In my early 20s, I had been an assistant editor for a trade magazine. My role consisted of reading articles from a large pile of submissions, choosing a handful to share with the managing editor so he could select which ones would go into each issue of the magazine, and then copy editing those chosen for his review once more. I knew this was a far cry from an editor’s role in book publishing, but dare I admit how naive I was about the whole process? I was a debut author in my fifties and thrilled to have sold my book. That this was happening seemed unreal, and many of the details of the upcoming process—in-between signing a contract and readying my work for publication—were a mystery.

I’d taken intensive writing classes and maintained a long term writing group where feedback on language, structure, character development, pacing, and other critical aspects of craft were given freely. I’d received hundreds of marked-up pages of my work and had learned how, as they say in recovery programs, to “take what you like and leave the rest behind.” Maybe that last sentiment sounds like I didn’t listen to my writing colleagues all that well, but the truth is that every writer getting feedback still has to measure it against the need to be true to their voice and vision. Finding just the right balance in that effort was often a challenge for me.

I didn’t know how or whether any of my previous experiences would ready me for this new one-on-one relationship. In writing my book, I had made very intentional decisions on what I wanted to share of my life and how detailed I wanted certain sections to be. I had recently shifted from a braided structure to a chronological one, which I quite liked since the story spanned decades, and I found it easier to tell with a linear trajectory. But had I gone too far and succumbed to what my writing teacher called the “and then, and then, and then,” problem? I knew all of it would be up for discussion and that some of my most coveted sentences might not make it into the final document.
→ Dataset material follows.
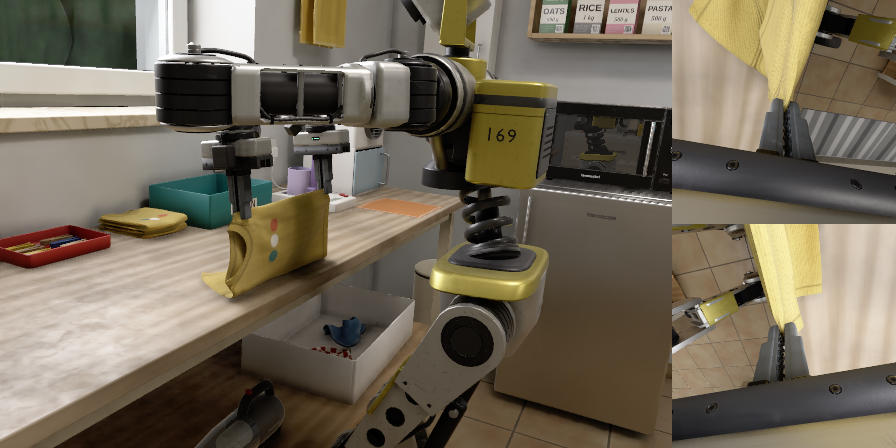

It gave me a stomachache if I thought about it too much. Still, I knew the manuscript needed work. I wanted it to become its best self so it would be read and the message I hoped to convey unambivalent.

My first conference call with my agent, new editor, and the head of marketing was great; everyone expressed excitement to be working together, and we agreed during that conversation that I’d be adding some research. This change would enhance the book in its current form but meant that revisions would be extensive since about a quarter of the manuscript would be brand new and impact chapter placement, structure, and voice. Also, the newer material would undoubtedly need more editing than parts that had undergone several revisions over the past few years.
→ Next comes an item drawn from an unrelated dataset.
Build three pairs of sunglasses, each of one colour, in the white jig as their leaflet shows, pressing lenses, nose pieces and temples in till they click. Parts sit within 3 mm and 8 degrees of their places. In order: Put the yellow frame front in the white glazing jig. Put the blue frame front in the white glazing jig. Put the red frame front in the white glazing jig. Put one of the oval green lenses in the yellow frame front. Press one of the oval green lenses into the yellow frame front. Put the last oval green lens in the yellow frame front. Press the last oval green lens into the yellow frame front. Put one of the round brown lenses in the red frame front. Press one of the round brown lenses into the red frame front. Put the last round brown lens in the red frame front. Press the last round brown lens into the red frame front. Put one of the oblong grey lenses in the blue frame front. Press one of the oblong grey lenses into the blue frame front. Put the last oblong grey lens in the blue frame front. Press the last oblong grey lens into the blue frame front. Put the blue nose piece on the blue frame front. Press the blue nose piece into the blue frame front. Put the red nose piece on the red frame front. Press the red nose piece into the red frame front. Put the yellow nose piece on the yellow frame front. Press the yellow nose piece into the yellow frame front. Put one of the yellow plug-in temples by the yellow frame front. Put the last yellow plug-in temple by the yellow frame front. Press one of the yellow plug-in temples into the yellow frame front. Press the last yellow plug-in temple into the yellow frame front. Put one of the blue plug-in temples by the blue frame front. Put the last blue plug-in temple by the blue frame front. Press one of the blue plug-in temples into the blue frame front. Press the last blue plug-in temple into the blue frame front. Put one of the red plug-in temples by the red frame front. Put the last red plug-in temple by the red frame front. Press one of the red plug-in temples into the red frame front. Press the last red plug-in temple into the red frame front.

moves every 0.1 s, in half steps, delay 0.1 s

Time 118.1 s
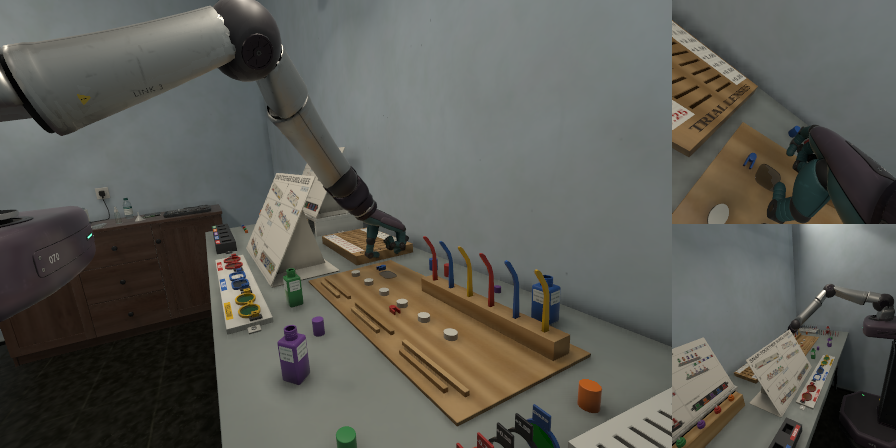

I’m in a long term marriage; how to enter into a brand new and what felt like intimate (business) relationship stymied me. However, from the moment we first talked following the editor’s reading of my proposal and first 100 pages, this virtual stranger with whom I’d soon be engaged in an intense relationship with the material I cared about deeply seemed kind, passionate about my project, and very intelligent. It was clear she had read the book very carefully and more than once, and, shared many of the same goals for the manuscript. After we hung up, I did what any reasonable and highly anxious person might do in our current world.

I Googled her! First stop, Publishers Marketplace, where I saw she specialized in non-fiction and had edited some highly successful books already. They were about topics I also cared about. This fact mattered to me enormously. She was committed to social justice and understood that this was a part of my memoir I wanted to amplify. All of this made me feel like we shared many of the same values and that her interest in my book was for all the right reasons – its message being key. Still, trusting anyone is hard for me. It has often taken me years to fully believe someone has my interest at heart. This relationship required trust instantly, as all meaningful and successful relationships do. I didn’t want my insecurities to thwart our success, so I decided to focus on what had become my core values for my deepest relationships and friendships and let the process unfold. These are:

  • Listen even when it’s hard.
  • Compromise even when it’s hard.
  • Speak up about what is important to you.
  • Prioritize—everything isn’t equally vital or urgent.
  • Work hard and try not to cry when the result is more work to do.
  • Remember, you are part of a team. You have the same goals.
  • Compromise – repeat. Listen – repeat. Pick your battles – repeat.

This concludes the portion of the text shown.